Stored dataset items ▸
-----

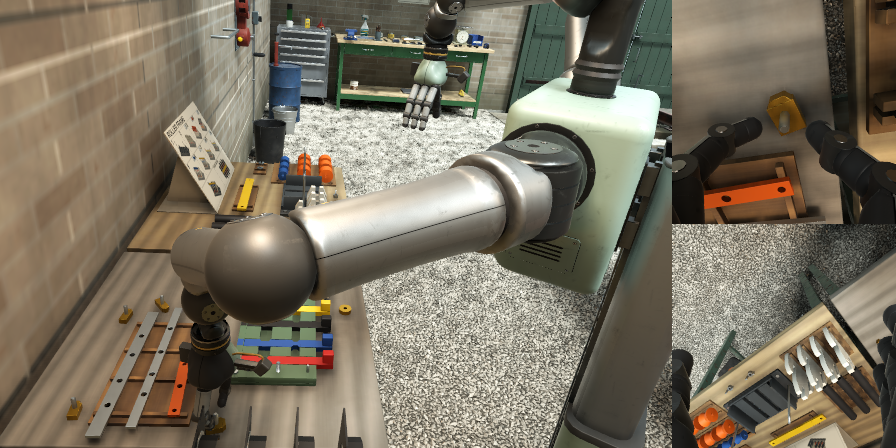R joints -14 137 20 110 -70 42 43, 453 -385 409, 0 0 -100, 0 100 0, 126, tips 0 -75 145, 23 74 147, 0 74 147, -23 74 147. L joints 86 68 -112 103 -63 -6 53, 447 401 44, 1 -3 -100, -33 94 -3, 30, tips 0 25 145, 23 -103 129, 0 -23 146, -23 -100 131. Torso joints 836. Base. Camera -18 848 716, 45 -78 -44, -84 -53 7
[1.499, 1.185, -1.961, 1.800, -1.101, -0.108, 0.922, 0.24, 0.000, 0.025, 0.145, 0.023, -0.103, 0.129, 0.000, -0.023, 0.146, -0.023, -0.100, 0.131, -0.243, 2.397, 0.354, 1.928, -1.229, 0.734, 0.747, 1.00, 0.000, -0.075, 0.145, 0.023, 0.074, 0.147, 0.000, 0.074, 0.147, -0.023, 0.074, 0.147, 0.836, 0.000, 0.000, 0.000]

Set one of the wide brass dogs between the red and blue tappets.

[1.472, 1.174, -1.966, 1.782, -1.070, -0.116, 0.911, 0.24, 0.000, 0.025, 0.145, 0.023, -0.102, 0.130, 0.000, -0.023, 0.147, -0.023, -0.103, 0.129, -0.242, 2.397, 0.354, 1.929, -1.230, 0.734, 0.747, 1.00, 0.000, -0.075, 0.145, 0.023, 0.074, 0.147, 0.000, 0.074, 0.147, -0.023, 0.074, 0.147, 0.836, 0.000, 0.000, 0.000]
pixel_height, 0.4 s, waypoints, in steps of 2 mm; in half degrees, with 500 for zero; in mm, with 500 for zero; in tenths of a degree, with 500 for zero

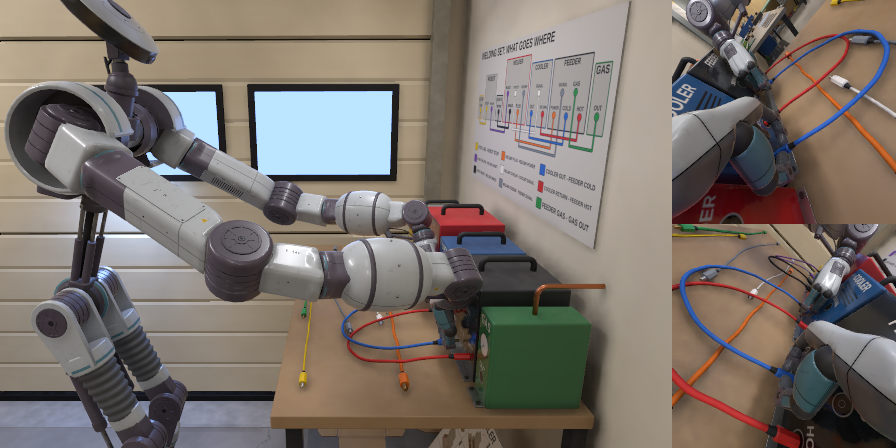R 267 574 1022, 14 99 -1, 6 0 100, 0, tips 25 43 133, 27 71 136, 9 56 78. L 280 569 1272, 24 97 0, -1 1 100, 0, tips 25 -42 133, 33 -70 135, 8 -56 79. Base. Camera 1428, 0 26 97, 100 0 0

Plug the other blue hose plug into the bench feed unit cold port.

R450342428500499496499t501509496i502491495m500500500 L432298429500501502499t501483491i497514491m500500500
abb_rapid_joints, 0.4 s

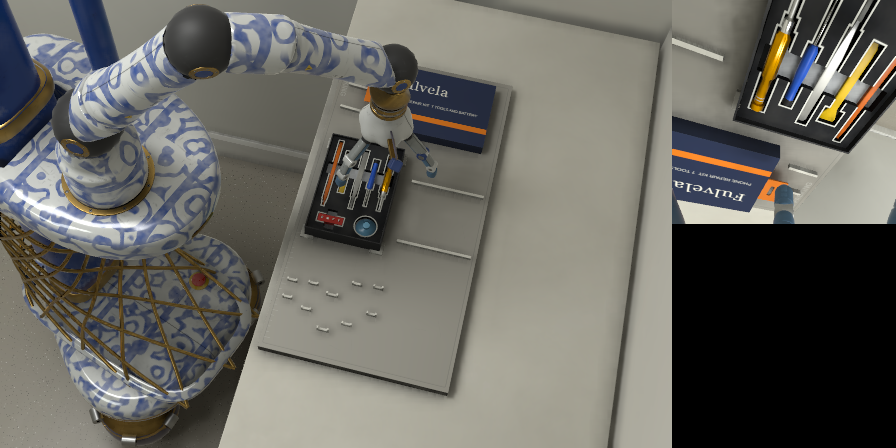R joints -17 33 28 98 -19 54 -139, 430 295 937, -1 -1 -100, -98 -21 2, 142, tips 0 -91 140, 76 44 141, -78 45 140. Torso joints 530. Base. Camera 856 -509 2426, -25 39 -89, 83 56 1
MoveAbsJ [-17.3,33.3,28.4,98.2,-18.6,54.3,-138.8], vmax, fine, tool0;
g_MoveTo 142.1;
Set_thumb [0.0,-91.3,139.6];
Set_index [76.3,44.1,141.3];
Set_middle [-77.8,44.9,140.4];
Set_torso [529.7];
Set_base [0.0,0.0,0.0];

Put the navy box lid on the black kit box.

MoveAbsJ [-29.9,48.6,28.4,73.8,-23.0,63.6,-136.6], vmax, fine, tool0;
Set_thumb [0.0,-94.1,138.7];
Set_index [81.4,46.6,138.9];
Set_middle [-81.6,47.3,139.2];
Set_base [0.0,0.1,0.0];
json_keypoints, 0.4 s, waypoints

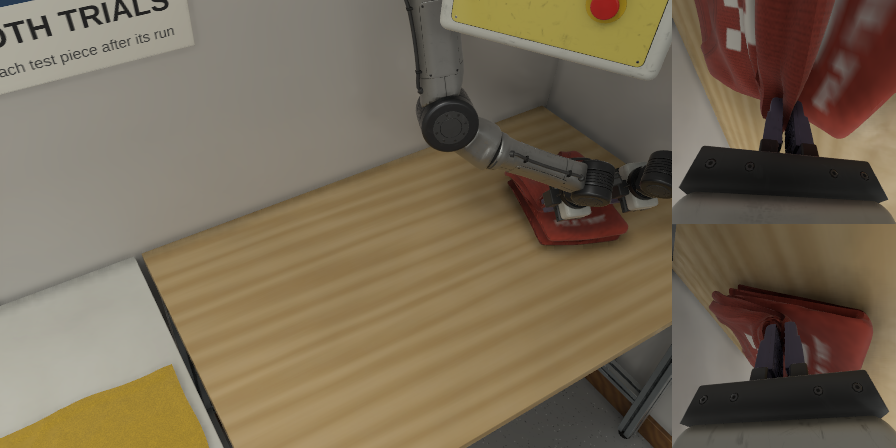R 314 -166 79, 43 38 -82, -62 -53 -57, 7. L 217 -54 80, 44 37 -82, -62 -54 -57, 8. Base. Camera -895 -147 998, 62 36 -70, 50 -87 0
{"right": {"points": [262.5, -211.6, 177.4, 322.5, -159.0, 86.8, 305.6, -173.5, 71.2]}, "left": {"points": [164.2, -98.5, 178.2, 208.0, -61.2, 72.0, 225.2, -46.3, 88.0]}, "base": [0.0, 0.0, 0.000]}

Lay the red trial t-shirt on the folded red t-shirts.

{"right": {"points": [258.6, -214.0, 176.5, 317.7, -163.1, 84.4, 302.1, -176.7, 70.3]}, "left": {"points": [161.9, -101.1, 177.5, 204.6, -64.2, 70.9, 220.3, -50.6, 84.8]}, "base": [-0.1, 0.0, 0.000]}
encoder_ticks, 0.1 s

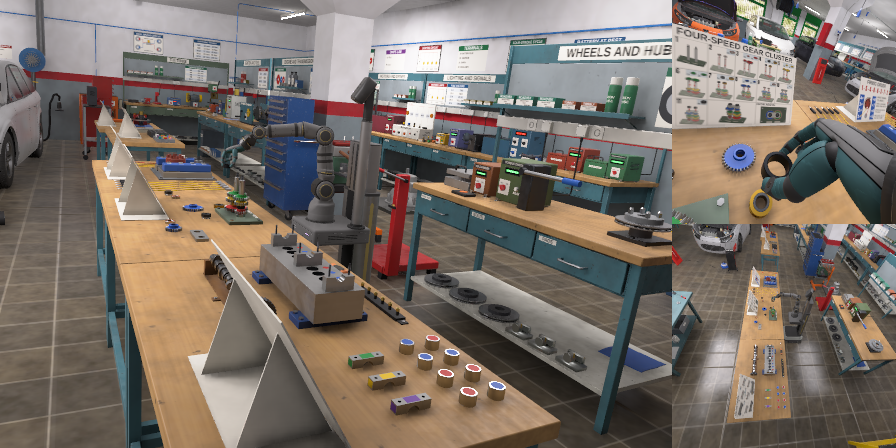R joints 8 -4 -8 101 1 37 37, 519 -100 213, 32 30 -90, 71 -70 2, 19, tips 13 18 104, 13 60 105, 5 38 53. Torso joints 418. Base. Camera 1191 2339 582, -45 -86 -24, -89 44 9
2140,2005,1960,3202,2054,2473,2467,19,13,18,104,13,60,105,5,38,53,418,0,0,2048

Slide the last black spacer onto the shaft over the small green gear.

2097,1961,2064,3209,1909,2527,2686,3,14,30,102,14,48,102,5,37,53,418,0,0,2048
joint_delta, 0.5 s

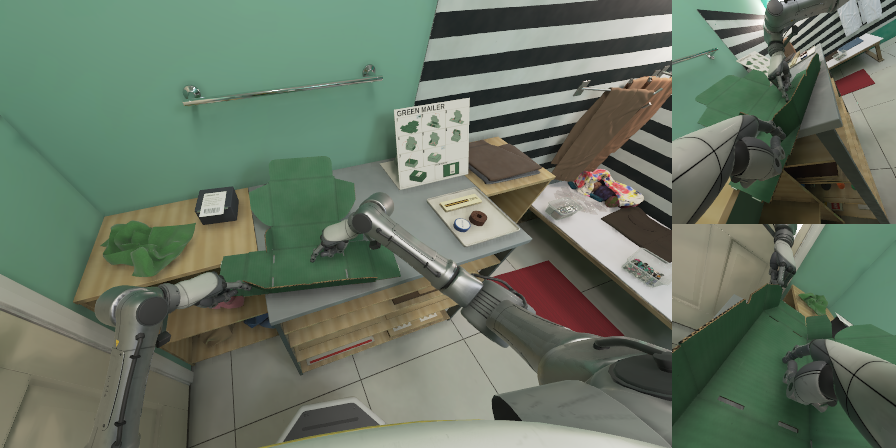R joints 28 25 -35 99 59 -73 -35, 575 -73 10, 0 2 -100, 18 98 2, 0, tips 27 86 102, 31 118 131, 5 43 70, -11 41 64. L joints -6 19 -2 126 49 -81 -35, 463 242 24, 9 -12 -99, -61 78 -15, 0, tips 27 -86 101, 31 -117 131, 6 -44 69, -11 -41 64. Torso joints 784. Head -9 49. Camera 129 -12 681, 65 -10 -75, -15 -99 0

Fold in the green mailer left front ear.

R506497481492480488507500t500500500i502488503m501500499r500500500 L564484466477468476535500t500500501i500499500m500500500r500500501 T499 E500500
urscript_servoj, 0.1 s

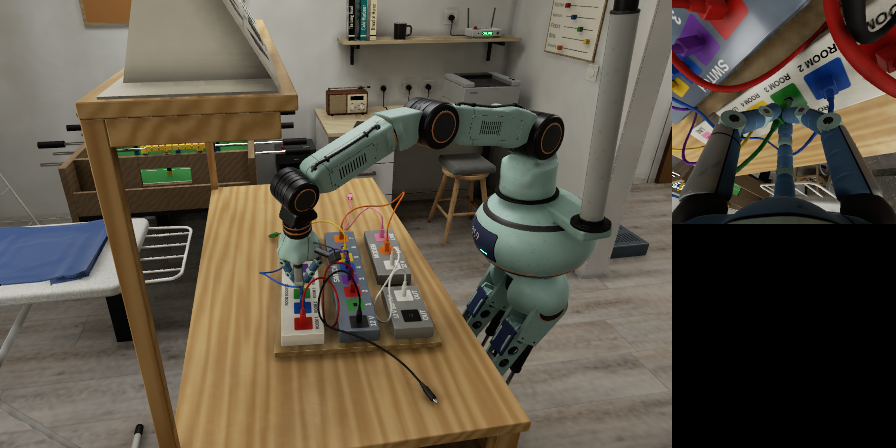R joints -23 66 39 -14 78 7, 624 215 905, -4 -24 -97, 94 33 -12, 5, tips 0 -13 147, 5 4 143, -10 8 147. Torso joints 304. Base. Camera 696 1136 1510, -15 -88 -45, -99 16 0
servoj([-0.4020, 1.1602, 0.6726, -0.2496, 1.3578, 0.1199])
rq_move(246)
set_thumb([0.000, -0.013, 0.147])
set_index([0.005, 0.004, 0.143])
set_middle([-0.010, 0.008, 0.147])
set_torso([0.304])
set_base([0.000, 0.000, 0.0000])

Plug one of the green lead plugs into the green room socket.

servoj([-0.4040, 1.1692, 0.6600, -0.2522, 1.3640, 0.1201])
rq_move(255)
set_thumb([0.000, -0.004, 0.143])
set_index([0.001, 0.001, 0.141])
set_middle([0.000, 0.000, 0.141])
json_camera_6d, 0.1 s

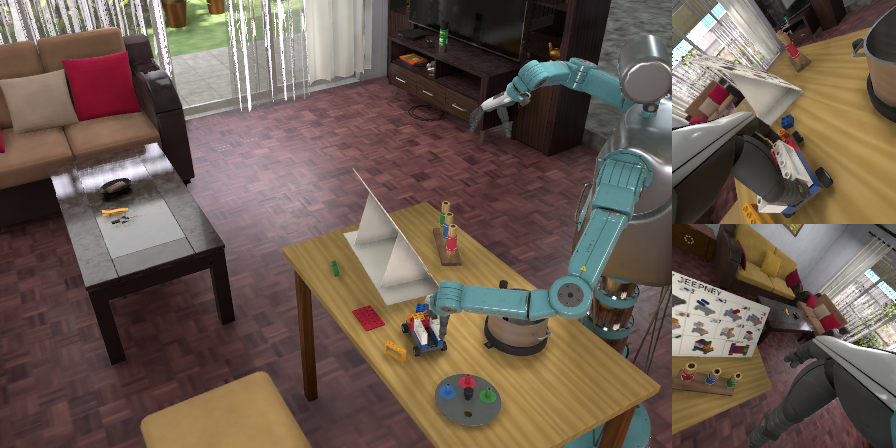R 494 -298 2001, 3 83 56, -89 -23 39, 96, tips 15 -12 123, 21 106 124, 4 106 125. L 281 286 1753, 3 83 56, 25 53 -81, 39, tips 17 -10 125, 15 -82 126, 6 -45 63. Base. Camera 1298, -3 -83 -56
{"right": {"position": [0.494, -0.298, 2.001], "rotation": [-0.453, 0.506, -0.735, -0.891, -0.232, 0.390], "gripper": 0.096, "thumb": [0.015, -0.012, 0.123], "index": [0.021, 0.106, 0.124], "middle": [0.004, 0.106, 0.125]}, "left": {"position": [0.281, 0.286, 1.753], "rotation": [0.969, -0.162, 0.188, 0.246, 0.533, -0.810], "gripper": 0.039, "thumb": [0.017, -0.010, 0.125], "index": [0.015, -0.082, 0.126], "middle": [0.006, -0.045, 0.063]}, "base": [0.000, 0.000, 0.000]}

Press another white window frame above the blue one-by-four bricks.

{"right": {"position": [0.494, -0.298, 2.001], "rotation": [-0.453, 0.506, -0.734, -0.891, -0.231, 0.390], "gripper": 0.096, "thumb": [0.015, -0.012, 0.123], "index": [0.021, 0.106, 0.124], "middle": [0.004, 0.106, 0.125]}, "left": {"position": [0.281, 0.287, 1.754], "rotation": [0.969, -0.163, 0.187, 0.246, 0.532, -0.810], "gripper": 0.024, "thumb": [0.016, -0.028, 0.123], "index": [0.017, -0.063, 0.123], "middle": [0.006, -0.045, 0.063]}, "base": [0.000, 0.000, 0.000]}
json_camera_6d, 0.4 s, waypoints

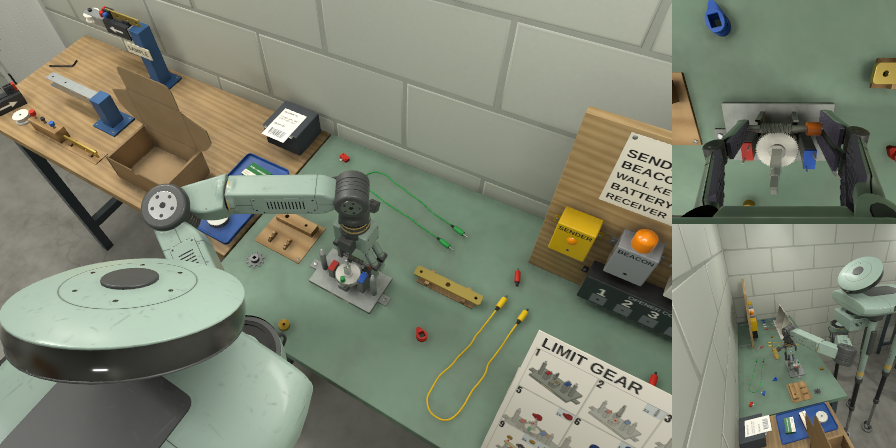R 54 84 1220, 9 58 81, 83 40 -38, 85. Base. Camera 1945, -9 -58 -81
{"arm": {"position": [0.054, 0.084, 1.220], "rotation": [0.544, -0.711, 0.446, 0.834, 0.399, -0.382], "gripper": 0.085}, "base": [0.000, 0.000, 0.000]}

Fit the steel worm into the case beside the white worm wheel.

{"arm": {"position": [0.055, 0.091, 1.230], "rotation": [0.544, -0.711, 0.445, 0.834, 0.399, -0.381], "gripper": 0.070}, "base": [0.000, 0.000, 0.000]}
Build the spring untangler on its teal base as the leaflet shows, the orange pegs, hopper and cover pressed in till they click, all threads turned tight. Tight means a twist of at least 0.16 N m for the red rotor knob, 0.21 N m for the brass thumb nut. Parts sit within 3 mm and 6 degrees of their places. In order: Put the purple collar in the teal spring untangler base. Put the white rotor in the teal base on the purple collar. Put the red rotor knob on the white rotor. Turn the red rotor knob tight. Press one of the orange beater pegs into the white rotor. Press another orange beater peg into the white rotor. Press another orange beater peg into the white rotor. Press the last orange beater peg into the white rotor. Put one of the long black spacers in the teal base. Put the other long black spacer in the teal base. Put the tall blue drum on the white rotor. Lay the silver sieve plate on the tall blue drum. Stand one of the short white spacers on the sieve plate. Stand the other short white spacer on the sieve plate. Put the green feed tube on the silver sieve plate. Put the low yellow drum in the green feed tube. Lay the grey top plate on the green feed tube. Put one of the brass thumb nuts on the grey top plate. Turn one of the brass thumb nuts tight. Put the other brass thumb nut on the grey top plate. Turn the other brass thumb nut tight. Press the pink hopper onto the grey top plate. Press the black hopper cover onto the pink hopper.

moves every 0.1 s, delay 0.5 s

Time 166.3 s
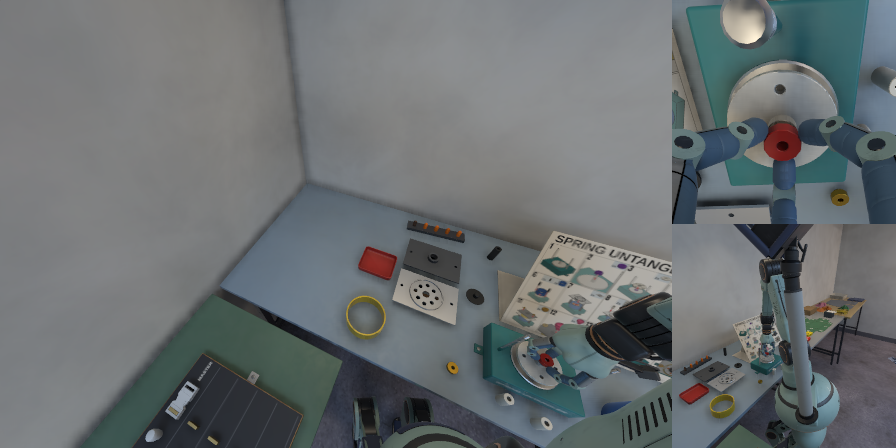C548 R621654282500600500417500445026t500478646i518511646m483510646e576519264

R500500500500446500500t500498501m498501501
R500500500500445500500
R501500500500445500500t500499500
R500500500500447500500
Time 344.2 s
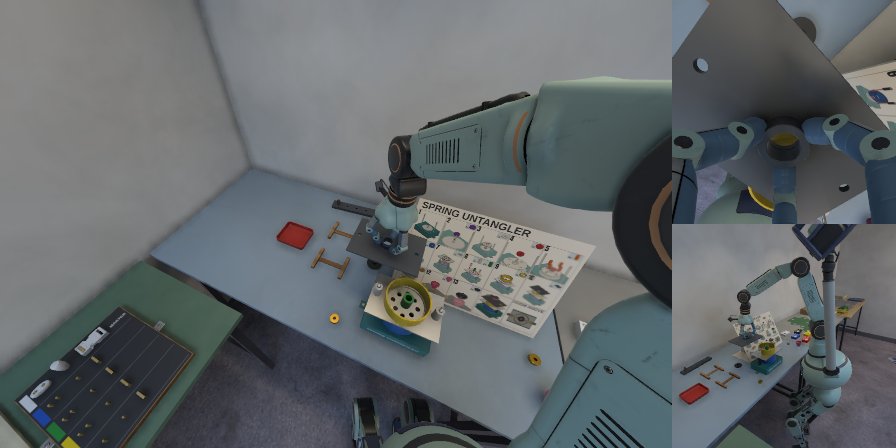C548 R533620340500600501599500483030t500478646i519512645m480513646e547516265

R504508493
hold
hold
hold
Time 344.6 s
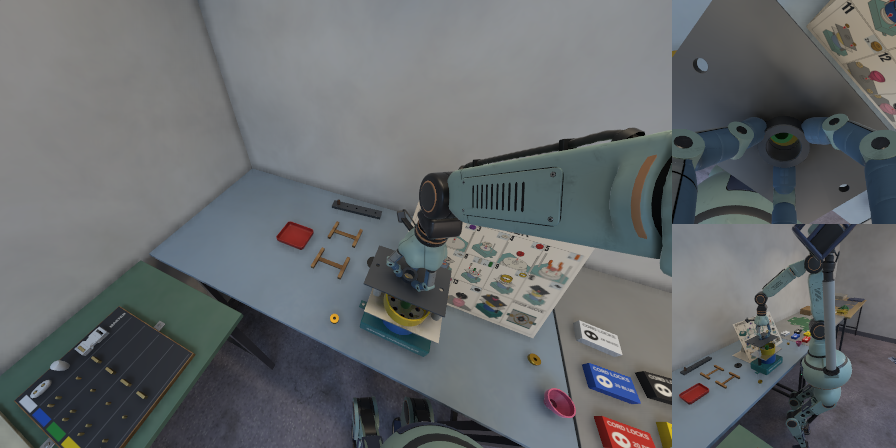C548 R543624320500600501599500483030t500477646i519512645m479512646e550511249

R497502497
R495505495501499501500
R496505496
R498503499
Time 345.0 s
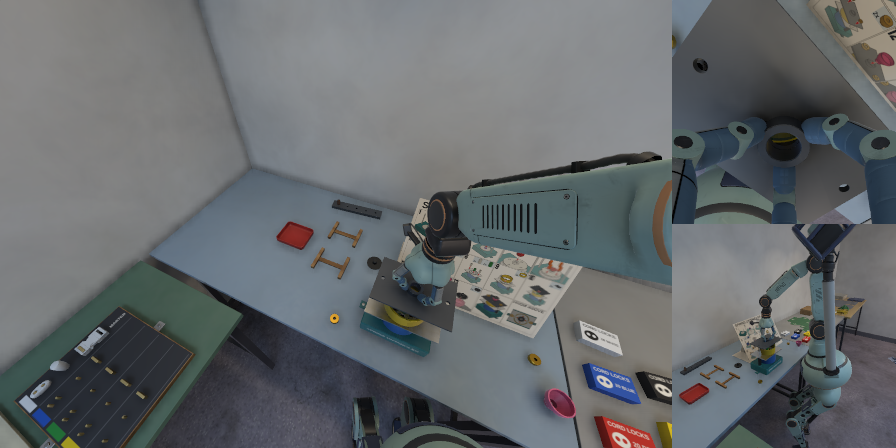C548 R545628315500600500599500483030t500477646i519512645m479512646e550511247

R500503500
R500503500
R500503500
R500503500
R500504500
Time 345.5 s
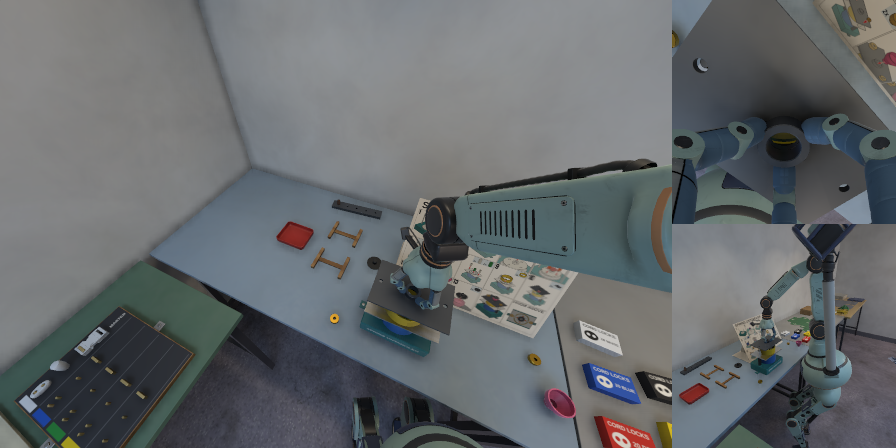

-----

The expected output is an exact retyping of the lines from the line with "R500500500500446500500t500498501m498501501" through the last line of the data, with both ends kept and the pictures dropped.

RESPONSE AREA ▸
R500500500500446500500t500498501m498501501
R500500500500445500500
R501500500500445500500t500499500
R500500500500447500500
Time 344.2 s
C548 R533620340500600501599500483030t500478646i519512645m480513646e547516265

R504508493
hold
hold
hold
Time 344.6 s
C548 R543624320500600501599500483030t500477646i519512645m479512646e550511249

R497502497
R495505495501499501500
R496505496
R498503499
Time 345.0 s
C548 R545628315500600500599500483030t500477646i519512645m479512646e550511247

R500503500
R500503500
R500503500
R500503500
R500504500
Time 345.5 s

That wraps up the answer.